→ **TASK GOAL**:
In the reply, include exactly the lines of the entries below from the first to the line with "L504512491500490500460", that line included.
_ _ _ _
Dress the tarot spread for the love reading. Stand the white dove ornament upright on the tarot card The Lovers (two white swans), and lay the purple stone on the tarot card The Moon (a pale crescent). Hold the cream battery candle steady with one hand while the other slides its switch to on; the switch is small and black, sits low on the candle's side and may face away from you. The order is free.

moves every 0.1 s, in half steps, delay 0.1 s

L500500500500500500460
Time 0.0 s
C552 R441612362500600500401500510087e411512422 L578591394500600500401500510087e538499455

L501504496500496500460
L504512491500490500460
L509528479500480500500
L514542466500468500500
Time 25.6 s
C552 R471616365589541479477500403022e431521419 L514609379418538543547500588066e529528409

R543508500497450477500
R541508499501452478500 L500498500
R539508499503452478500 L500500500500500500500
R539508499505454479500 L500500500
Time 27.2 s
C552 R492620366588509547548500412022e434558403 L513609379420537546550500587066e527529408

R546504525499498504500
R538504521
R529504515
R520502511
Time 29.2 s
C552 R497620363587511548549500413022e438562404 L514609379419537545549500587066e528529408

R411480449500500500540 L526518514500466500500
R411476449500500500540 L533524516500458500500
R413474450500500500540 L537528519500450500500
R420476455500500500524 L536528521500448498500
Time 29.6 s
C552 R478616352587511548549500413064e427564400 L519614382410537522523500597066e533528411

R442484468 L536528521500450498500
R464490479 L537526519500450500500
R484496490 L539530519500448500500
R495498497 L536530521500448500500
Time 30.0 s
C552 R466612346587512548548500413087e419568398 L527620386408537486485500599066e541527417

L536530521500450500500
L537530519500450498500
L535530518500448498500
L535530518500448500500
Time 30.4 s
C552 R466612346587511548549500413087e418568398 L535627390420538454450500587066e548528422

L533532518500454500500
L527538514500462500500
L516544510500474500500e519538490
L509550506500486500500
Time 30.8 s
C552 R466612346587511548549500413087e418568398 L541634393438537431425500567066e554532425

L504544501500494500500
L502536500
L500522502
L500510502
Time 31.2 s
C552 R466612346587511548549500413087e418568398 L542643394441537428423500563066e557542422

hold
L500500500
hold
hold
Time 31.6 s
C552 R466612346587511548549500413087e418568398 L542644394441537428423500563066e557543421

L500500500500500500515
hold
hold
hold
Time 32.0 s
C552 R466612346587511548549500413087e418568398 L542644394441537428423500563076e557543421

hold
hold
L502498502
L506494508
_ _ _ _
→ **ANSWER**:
Dress the tarot spread for the love reading. Stand the white dove ornament upright on the tarot card The Lovers (two white swans), and lay the purple stone on the tarot card The Moon (a pale crescent). Hold the cream battery candle steady with one hand while the other slides its switch to on; the switch is small and black, sits low on the candle's side and may face away from you. The order is free.

moves every 0.1 s, in half steps, delay 0.1 s

L500500500500500500460
Time 0.0 s
C552 R441612362500600500401500510087e411512422 L578591394500600500401500510087e538499455

L501504496500496500460
L504512491500490500460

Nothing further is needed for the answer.